Data is constantly generated, updated, and evaluated in today’s digital world. For software engineers and software development companies such as BairesDev, data is incredibly important as it provides actionable, accurate feedback to help developers understand where there is room for improvement in the software development process and how to make said changes.
Current software development is all about data. From the product itself to its customers and markets, integration, and testing to deployment and runtime, various kinds of data help members of the development team get a full picture of the software that they are developing.
What Exactly is Data-Driven Software Development?
Data-driven development (sometimes referred to as DDD) is a method used for development and service maintenance based on data. Just as the name suggests, data-driven software development uses metric-based key performance indicators (KPIs), objectives, and/or key results (OKRs) to help determine the strategic outcomes of daily work and overall business value for each project.
Metrics provide powerful insight into how the business is successful, where its weakest links are, and allows each person to see how their individual efforts helped contribute to the overall project. In addition to KPIs and OKRs, these metrics commonly include engineering metrics and positive behavior metrics.
The Common Issues
Taking a metrics-focused approach is incredibly beneficial for many organizations. However, there are a few common issues that occur when a company is not following key performance indicators and such, including:
- The development, creation, and deployment phases are sometimes a bit bulky. This is commonly due to a focus on management without listening to the wants and needs of the developers who are actually completing the individual projects. Leadership must play a strong role in a data-driven development team as employees are sometimes intimidated by individual measurements. Leaders have to engage with the development teams to ensure that they do not disengage and to help streamline the process overall.
- Key performance indicators seem overwhelming when a team has an off month, quarter, individual project, or even year. It is sometimes difficult for teams to stay motivated and engaged when their measuring metrics do not reflect the effort that they are putting into their software development work.
- Organizations sometimes struggle with balancing individual KPIs and those of the team as a whole. There must be a fair balance between the two types of metrics to both measure and reward successes while identifying problem areas.

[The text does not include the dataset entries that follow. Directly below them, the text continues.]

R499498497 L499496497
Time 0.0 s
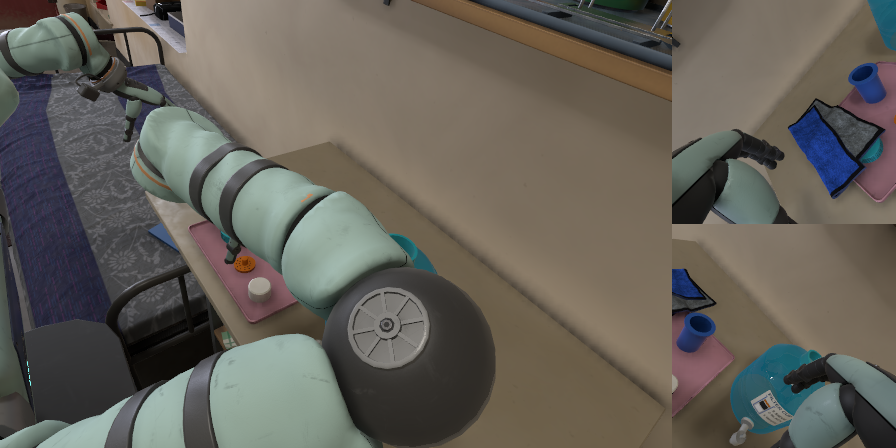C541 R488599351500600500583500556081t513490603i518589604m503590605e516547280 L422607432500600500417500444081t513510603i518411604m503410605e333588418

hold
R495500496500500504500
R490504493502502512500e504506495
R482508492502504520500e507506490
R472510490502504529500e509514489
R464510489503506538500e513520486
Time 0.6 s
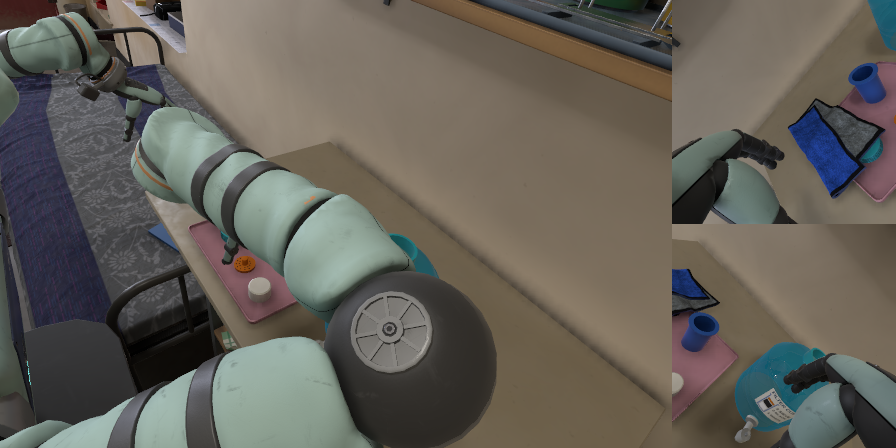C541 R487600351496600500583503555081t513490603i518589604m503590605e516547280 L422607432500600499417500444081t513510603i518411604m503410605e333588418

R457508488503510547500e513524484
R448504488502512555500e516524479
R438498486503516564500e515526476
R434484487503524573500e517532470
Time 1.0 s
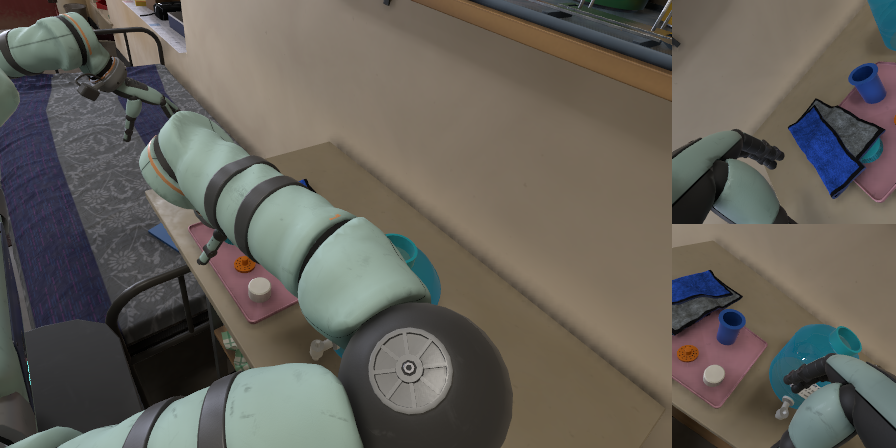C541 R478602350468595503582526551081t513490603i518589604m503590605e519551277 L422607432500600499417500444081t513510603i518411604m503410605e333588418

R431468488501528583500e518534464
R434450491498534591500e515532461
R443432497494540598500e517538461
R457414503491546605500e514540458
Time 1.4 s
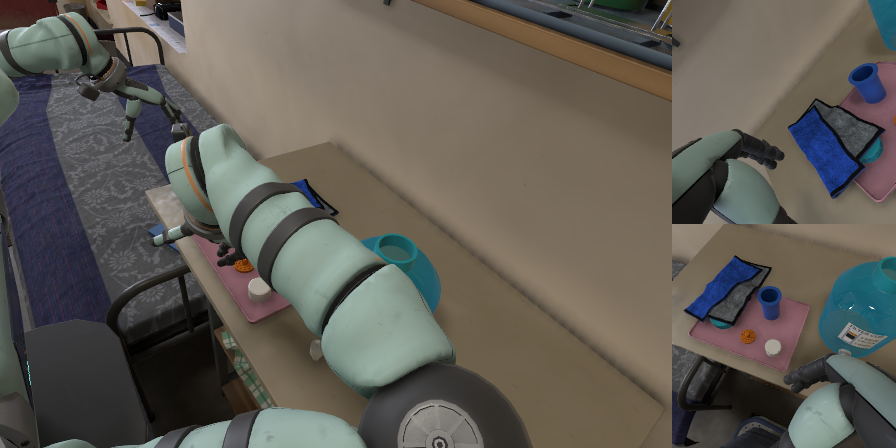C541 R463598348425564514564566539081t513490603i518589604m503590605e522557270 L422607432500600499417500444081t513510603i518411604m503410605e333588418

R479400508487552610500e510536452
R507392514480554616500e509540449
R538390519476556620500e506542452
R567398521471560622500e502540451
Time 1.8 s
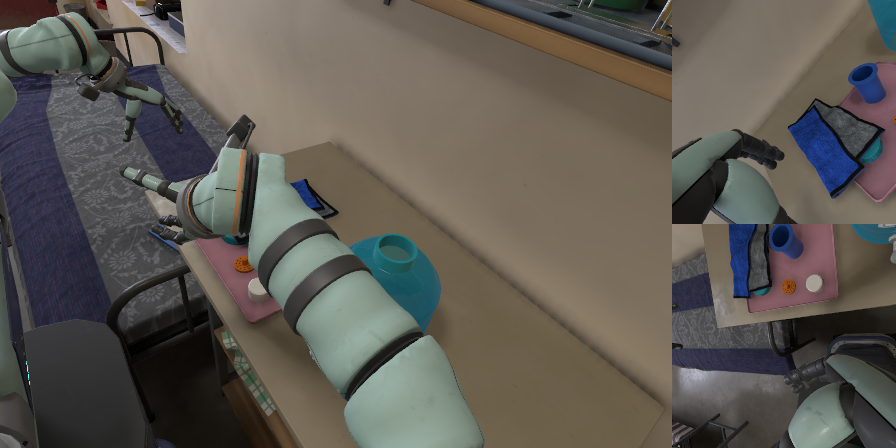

Tips for Successful Data-Driven Development
- Scale key results and experiment with them as necessary. OKRs are not static, unchanging metrics. After tracking for a quarter or after a few projects, these metrics should be reviewed and discussed with all team members. This way, problems are identified before the next project begins, team members get a voice in what is a fair metric, and results are reviewed by the full team. Developers, testers, and all software development team members alike should be encouraged to engage with these numbers and feel that they are serving for the betterment of the team as a whole to be more successful in the future.

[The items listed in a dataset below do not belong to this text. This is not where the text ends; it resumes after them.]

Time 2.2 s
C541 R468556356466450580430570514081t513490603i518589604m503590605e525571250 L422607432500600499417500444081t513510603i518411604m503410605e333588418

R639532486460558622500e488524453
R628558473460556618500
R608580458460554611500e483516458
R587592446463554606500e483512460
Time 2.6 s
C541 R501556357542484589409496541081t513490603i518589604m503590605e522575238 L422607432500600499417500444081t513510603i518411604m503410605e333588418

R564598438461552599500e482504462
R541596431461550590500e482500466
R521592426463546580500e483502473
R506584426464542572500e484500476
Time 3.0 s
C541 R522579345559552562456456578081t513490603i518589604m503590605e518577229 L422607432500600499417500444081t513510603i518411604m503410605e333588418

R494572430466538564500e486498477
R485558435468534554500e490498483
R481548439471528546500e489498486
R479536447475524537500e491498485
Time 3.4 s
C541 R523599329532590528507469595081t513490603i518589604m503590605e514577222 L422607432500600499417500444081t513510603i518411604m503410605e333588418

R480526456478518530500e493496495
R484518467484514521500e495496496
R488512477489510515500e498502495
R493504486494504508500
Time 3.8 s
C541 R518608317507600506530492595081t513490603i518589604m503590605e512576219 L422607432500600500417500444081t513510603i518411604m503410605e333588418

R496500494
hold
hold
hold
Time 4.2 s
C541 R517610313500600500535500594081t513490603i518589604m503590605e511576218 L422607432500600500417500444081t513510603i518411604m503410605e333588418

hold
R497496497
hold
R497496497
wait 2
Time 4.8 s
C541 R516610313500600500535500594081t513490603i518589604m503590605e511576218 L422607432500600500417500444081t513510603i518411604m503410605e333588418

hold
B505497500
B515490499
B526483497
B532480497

- Try to avoid “dirty data,” or data that contains inaccurate, duplicate, inconsistent, incomplete, or other incorrect data. Removal of every piece of dirty data is nearly impossible, therefore strategies to work with this data are required to avoid interference with important metrics. Data management experts can help mitigate these issues by cleansing, validating, replacing, and deleting inaccurate information.
- Make the majority of key performance indicators an accounting function or rolled into the software product as a key management function. Larger organizations with major business divisions may subdivide, but everyone should be held accountable to the same level of measurement.
- Every software development team and leadership should make data quality a top priority throughout the data-driven development process. The process of discovering data is obviously a fundamental and crucial task for this method of development to work. Data profiling and data exploration help those responsible for analyzing the data to investigate the quality and implications of use before it is established as a metric. One of the best ways to improve and ensure high-quality data is being used is by making the data quality cycle a standard part of all data analysis.
- Software development organizations must take the time to find the right engineering metrics tool to track necessary metrics. Leadership must engage with their teams to help understand their work and how an effective tool can help their employees understand the results while getting more done. Software development teams should engage with the engineering metrics and suggest their own ways to use them.
Data-driven software development benefits development providers far beyond just the numbers with an effective process in place from the very beginning. As an organization moves toward a data-driven process, the focus must be on developing quality software products. These metrics help teams see the value that they are delivering in measurable numbers while also helping identify areas for improvement and success.